- Born: New York City, New York, U.S.
- Occupations: Film director; Producer; Writer;

= Jennifer Thym =

American writer, film director and producer

Jennifer Thym is an American writer, film director and producer currently based in Hong Kong. Thym's award winning films include "Bloodtraffic" and "Jasmine".

== Early life ==
Thym was born in New York City, New York. Thym is of Cantonese and Taiwanese heritage. Thym grew up in the rural South in U.S.

== Career ==
Under her banner RockGinger, Thym has written, directed and produced a short film entitled "Bloodtraffick" starring Grace Huang and Kirt Kishita. The film won a "Best Actress" award for Grace Huang at the HollyShorts Film Festival, received Best Short Film, Best Cinematography and Best Editing awards at the Salty Horror International Film Festival, an excellence in directing, cinematography and original screenplay at the Stiletto Film Fest, Best Cinematography at the Viscera Film Festival, and has screened at film festivals such as the San Diego Asian Film Festival, the Philadelphia Asian American Film Festival, the Gen Con Indy Film Festivala, the Action On Film International Film Festival and more.
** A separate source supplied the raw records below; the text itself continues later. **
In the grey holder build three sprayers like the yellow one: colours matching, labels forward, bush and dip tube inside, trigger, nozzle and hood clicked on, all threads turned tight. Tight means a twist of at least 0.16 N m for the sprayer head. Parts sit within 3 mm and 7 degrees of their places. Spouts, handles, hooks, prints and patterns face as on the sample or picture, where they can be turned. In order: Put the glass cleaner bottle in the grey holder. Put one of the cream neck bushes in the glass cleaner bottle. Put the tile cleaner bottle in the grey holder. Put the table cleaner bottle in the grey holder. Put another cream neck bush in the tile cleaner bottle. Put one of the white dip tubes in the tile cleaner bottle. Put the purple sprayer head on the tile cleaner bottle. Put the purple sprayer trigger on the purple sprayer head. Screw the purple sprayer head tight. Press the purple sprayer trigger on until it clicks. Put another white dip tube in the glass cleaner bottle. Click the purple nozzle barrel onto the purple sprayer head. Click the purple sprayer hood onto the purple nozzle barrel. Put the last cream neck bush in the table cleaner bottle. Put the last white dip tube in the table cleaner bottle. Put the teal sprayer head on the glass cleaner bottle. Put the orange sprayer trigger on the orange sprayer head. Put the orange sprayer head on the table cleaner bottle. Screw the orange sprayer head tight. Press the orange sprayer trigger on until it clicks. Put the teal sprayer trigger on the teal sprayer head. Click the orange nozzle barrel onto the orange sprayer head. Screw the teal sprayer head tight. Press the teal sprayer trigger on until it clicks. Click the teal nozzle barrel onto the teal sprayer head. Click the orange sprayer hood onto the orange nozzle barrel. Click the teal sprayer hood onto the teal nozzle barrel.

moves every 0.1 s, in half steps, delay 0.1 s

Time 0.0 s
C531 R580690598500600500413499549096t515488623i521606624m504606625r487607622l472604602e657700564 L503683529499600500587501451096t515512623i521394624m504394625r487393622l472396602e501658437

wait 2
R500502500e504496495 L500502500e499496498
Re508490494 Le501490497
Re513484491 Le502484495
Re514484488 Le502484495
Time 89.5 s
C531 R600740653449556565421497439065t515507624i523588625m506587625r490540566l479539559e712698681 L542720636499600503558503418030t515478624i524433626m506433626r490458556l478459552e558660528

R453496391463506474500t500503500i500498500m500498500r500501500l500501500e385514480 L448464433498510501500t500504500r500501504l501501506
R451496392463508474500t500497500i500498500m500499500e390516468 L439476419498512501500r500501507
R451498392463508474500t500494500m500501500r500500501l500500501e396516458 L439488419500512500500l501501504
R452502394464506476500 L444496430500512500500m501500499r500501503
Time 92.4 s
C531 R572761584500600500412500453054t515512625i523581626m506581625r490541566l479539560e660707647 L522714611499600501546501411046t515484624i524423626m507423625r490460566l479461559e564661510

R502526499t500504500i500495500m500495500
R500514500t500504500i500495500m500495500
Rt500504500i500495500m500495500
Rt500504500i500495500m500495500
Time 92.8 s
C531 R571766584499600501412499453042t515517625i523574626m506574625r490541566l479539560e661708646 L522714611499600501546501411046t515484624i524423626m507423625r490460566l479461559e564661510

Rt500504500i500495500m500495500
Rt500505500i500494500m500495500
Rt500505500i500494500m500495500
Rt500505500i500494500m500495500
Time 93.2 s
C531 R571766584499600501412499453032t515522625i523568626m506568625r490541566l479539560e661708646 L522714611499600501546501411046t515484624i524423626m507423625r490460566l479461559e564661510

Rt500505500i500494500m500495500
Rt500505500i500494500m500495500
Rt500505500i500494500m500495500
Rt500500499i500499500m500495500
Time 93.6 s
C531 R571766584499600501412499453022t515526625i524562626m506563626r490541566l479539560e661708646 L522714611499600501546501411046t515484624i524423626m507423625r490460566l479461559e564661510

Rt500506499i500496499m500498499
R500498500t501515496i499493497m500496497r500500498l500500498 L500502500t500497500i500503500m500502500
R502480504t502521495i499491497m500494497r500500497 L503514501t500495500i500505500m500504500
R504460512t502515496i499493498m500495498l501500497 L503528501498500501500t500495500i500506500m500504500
A feature film produced by Thym and directed by Dax Phelan entitled Jasmine was released in 2011, is set in Hong Kong and which also stars Jason Tobin, Grace Huang, Eugenia Yuan, Sarah Lian and Byron Mann.

=== Web series ===
Thym has also directed, written and created an award-winning and nominated web series, Lumina. The web series has also been nominated for best editing from the Webby Awards as well as best cinematography from the Streamy Awards, and best directing and writing nominations for Thym from the Indie Soap Awards and best actor nominations for Michael Chan and JuJu Chan from the American Soap World Awards.

Thym has also directed, written and created a comedy web series entitled Mister French Taste starring Osric Chau, Sarah Lian and Oliver Malet. With over 1.4 million views worldwide, Mister French Taste takes a hilarious look at the practice of etiquette coaching in Hong Kong.

== Filmography ==

=== Film ===
- 2015 Jasmine

=== Television ===
- 2009 Lumina - as writer, director, producer.
- 2012 Mister French Taste. Season 1 episode "Chateau Decadence" - as director.